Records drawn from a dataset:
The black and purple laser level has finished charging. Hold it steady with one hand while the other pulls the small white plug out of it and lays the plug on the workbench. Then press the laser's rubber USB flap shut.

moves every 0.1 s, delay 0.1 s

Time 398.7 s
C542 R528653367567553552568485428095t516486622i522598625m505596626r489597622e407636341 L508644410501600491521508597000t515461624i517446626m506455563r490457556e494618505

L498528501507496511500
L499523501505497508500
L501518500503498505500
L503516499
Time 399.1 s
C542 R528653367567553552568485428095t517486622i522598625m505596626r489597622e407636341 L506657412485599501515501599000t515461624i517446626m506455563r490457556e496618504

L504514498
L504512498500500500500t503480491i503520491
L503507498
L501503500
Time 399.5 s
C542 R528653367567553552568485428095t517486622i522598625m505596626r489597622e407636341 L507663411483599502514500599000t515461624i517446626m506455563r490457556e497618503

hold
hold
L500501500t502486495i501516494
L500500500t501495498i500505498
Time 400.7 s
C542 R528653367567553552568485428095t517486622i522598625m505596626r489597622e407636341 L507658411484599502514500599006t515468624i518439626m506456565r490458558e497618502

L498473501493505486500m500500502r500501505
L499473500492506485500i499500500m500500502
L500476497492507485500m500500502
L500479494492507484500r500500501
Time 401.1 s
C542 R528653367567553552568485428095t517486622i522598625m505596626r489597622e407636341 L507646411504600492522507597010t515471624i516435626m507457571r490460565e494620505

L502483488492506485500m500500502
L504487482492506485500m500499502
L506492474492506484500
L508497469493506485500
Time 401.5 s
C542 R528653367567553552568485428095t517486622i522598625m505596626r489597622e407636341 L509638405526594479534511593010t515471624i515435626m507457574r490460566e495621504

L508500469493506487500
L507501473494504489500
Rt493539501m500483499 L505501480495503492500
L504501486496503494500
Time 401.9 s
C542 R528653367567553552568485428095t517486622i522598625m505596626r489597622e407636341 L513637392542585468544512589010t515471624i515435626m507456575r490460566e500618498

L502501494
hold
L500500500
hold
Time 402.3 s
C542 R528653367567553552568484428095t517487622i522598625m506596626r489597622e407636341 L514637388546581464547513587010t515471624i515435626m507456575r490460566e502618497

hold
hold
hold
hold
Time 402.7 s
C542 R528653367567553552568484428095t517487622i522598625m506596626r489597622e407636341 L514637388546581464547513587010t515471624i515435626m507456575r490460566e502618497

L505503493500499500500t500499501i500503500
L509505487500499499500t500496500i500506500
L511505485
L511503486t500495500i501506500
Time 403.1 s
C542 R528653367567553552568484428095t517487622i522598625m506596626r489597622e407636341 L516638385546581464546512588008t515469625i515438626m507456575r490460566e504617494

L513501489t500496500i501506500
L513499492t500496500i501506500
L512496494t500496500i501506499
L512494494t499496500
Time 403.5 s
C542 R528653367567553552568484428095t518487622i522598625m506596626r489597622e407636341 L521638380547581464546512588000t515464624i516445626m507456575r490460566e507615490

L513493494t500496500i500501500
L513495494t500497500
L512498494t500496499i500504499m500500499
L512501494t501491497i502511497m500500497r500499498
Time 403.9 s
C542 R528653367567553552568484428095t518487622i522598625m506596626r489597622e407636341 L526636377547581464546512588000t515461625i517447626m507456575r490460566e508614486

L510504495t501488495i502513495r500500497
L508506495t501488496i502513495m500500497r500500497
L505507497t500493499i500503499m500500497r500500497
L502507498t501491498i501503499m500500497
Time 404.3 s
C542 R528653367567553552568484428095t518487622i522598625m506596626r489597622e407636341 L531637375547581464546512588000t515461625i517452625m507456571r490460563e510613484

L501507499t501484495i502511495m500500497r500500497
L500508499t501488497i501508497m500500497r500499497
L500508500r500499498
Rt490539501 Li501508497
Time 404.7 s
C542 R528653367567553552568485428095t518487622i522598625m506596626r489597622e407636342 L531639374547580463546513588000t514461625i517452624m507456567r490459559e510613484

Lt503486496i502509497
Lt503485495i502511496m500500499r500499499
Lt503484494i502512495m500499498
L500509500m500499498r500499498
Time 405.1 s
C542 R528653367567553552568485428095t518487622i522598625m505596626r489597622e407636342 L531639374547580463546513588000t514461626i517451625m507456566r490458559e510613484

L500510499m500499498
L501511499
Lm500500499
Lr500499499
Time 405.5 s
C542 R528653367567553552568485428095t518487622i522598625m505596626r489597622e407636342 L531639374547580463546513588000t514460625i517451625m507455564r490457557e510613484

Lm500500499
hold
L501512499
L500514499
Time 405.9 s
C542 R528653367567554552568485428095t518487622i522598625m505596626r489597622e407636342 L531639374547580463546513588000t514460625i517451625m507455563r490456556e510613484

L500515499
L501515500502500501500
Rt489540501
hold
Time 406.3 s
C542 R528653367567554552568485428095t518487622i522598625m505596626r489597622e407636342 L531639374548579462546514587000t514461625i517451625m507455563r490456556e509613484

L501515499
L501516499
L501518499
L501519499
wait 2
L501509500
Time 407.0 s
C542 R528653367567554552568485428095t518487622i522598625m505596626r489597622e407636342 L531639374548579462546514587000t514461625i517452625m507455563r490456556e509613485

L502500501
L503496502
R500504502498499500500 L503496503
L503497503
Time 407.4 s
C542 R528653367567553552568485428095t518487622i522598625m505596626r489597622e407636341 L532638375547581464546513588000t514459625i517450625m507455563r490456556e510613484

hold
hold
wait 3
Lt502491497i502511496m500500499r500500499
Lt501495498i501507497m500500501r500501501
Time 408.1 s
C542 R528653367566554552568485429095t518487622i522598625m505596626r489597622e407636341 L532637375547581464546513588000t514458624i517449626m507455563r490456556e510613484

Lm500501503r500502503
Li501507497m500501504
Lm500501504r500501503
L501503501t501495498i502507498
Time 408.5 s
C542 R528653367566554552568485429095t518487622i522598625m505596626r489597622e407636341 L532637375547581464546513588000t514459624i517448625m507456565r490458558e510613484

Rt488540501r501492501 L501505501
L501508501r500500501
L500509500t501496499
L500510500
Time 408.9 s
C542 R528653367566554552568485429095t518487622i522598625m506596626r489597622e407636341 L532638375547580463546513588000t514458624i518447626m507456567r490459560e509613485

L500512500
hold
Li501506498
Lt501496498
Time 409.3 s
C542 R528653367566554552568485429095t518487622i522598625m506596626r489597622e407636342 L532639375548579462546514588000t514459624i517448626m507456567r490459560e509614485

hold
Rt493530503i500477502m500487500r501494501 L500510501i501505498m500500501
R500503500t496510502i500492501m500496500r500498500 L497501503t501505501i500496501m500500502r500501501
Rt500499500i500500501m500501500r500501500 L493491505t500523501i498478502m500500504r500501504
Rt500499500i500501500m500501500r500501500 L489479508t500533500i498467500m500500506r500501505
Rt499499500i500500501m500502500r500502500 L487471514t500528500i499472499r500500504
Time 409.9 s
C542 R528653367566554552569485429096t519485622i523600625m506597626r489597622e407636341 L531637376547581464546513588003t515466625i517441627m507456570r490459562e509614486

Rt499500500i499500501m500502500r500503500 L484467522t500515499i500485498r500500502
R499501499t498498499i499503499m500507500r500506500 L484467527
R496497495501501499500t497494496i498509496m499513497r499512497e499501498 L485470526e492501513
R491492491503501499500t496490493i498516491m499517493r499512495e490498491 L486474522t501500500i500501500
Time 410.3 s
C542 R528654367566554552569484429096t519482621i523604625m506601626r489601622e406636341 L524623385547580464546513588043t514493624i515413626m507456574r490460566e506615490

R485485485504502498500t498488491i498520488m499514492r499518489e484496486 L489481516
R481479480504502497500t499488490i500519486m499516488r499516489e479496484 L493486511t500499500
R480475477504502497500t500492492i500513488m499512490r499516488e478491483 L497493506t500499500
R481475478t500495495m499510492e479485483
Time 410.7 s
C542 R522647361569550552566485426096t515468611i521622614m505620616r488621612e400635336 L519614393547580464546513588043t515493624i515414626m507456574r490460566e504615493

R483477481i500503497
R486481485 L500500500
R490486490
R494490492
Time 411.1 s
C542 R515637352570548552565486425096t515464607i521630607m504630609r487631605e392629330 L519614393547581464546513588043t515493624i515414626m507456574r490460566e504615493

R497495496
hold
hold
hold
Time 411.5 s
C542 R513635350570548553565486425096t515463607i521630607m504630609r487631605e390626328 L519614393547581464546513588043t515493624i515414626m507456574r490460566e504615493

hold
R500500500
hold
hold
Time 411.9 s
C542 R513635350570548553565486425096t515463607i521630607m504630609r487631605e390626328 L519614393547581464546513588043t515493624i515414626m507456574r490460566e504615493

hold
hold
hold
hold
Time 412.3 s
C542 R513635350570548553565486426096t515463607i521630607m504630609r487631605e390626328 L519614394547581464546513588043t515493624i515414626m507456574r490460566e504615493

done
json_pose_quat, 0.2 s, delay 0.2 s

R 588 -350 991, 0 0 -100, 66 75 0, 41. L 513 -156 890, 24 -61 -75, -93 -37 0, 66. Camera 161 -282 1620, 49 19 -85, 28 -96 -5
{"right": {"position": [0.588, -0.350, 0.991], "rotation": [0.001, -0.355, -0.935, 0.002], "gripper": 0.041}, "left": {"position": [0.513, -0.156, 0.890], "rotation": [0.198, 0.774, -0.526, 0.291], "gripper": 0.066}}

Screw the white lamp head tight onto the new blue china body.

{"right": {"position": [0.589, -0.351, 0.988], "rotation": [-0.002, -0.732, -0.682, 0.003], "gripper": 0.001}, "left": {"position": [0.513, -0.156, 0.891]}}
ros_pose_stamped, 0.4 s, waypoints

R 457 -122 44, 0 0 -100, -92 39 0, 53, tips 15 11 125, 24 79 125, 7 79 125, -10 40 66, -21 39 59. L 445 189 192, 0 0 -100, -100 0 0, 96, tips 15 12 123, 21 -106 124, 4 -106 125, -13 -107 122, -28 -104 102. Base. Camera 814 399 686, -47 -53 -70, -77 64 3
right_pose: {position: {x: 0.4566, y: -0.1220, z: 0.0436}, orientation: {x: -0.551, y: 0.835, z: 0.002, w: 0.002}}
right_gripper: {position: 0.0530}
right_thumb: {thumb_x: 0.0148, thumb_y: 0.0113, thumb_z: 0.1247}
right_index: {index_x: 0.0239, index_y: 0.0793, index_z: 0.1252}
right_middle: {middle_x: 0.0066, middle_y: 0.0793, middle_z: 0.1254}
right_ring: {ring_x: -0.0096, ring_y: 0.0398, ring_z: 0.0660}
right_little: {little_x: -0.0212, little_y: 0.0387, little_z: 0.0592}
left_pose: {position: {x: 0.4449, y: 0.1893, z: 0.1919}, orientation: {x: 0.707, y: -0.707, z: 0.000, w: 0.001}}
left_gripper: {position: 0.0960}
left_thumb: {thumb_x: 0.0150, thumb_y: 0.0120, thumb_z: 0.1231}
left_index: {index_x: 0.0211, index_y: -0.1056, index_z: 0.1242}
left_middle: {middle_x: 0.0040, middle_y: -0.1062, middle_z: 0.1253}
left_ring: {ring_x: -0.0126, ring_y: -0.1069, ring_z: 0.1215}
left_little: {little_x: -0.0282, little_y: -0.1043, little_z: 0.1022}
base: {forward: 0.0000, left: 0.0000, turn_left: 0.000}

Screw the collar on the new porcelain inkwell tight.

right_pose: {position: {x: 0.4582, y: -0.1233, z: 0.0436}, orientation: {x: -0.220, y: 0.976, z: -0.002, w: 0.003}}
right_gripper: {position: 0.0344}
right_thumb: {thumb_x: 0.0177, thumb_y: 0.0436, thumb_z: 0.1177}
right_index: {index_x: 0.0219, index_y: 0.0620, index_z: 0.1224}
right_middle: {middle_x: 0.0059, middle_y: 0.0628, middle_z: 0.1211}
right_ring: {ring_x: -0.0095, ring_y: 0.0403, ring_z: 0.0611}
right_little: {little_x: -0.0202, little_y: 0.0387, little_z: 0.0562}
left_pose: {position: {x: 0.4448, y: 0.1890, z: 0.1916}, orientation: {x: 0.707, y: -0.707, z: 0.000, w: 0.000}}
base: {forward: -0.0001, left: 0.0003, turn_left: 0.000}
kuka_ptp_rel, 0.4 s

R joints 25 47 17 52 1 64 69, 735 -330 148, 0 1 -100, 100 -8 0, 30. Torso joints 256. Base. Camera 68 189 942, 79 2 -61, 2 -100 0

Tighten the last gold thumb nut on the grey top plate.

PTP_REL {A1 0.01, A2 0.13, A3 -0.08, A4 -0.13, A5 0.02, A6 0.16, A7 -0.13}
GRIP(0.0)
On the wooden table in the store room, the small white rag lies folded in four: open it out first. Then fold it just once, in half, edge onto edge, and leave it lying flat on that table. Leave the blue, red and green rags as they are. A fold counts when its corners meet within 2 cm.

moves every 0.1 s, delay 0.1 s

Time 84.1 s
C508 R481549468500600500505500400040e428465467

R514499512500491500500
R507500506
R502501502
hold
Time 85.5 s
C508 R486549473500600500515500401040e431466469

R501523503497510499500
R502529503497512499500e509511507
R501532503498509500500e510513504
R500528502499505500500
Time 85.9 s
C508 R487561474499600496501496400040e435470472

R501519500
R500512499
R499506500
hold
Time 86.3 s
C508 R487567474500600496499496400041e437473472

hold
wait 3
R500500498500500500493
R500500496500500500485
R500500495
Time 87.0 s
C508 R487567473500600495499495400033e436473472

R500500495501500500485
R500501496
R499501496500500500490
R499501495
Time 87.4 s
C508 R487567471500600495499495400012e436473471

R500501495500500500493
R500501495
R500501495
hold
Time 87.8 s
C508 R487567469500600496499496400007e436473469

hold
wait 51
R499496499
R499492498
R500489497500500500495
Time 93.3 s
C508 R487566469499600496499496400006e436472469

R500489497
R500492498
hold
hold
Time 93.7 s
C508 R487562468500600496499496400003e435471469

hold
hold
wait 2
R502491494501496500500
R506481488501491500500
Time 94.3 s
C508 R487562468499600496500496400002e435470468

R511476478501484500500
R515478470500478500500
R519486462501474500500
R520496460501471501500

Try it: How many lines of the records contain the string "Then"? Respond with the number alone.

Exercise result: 2